– Вот мы уже вроде и не «робинзоны», – сказал он Бокову, – появились и первые «пятницы»!..

Отгорел, обещая хорошую, без дождей погоду, безоблачный закат.

Уже темнели просини в листве берез и осин, когда Гущин и Богданов уселись с командиром под дубом и склонились над картой. Остальные собрались вокруг Кухарченко и слушали его рассказ о том, что он видел и слышал за опушкой леса.

– «Новый порядок» вовсю наводят, – говорил он. – Фельд-коменданты семь шкур с мужика дерут, как при крепостном праве. Зондерфюреров разных, старост да полицаев на шею посадили. Колхозы прошлой осенью разогнали. Вместо них этой весной организованы общинные хозяйства – с общины-то легче подать драть. Сначала полицейские только девок пужали винтовками, колхозное добро растаскивали – лошадей, скот, инвентарь – да гарэлку отбирали у мужичков. Немцы почему-то запрещают гарэлку гнать. Верно, потому, что самогон фрицу ни к чему – собственный шнапс есть, а хлеб нужен. А теперь холуи-полицаи сбирают фашистам гарнцевый сбор – здесь его «гансовым» сбором зовут. Молодежь, слыхать, вербуют в Германию…

Кухарченко свернул цигарку и, прикурив, мастерски выпустил несколько колечек дыма. В них ошалело заметалась стайка комаров. Артистически сплюнув сквозь зубы, он продолжал:

– В Кульшичах тоже эта самая полиция колобродит. Сижу ночью у нашего бородача, а шпана эта шатается под окном в веселом виде, горланит похабные песни и на ветер для острастки постреливает. Выбежать бы да чесануть по ним из автомата. Да нельзя – конспирация! У нашего связного бородача самогонку тоже забрали…

– Да брось ты насчет самогонки! – прервала его Надя. – Говори о деле.

– Про зиму бородач рассказывал, так, верите, аж заплакал!
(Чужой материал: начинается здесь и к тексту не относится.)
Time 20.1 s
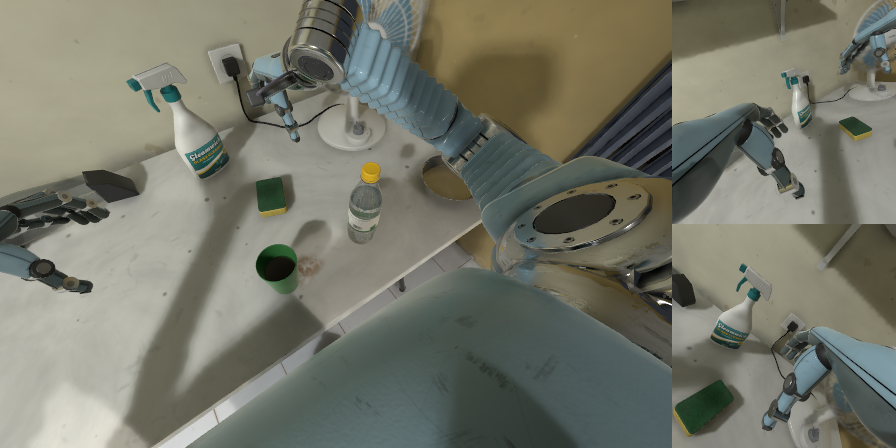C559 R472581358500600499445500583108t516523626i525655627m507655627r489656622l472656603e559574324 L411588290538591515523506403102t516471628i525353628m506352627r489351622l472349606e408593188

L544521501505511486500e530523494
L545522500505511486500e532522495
Страшная, говорит, была зима. Даже снег, говорит, казался немецким: придавил все, задушил. Немец наезжал, порядки свои вводил, облавы на «абкруженцев» да беглых военнопленных делал и стрелял их скопом. Ни с соседом погутарить, ни в Пропойск съездить – оккупация! Немец вздоху не дает. Только к лету, говорит, и оттаяла душа, как слушок про партизан прошел. Старики со старушками молитвы читают – против злых сердец да жестоких властей. Но старухиными молитвами разве одолеешь немца! И дрекольем победы не возьмешь – а нет оружия, нет верных, сильных, смелых людей. Немцы сами про партизан объявили. Слыхать, приказ у них есть – партизан не расстреливать.

Кухарченко загадочно ухмылялся, поблескивая плутоватыми темно-карими глазами.

– То есть как это не расстреливать? – удивился Щелкунов.

– А так. Вешать приказано. С объявлением на шее: «Партизан». А в Могилеве не просто вешают, а на крюк, за челюсть или за ребро, как мясники, разумеешь, Длинный?

– Ну, это другое дело! – сказал Щелкунов. – Видать, взяли в толк, что мы народ особый. А что? Сам Гитлер приказ такой издал, чтобы московских и ленинградских комсомольцев ловили и вешали. Большой авторитет заслужили…

– А что, так и не слыхать ничего про партизан? – перебила Алла Длинного.

– Ходит тут, говорят, какая-то кучка людей, может, даже в этом самом лесу. Заскакивают в вески, запасаются продуктами, но что-то не слыхать, чтобы они хоть одного немца или полицейского угробили. Постараемся все-таки найти их. В своих газетах немцы о «лесных бандитах» много пишут, а где они, черти, не сообщают. А эти кореши, Богданов и – как его? – Гущин, что ли, старались попасть к нам с тех пор, как мы спрыгнули. Они сами из Рябиновки, село такое… Оказывается, Богданов и тот, другой, слыхали самолет, видели даже парашюты и всю ночь шукали нас по лесу. А рябиновские жители нашли к утру наши грузовые мешки и попользовались нашим харчем.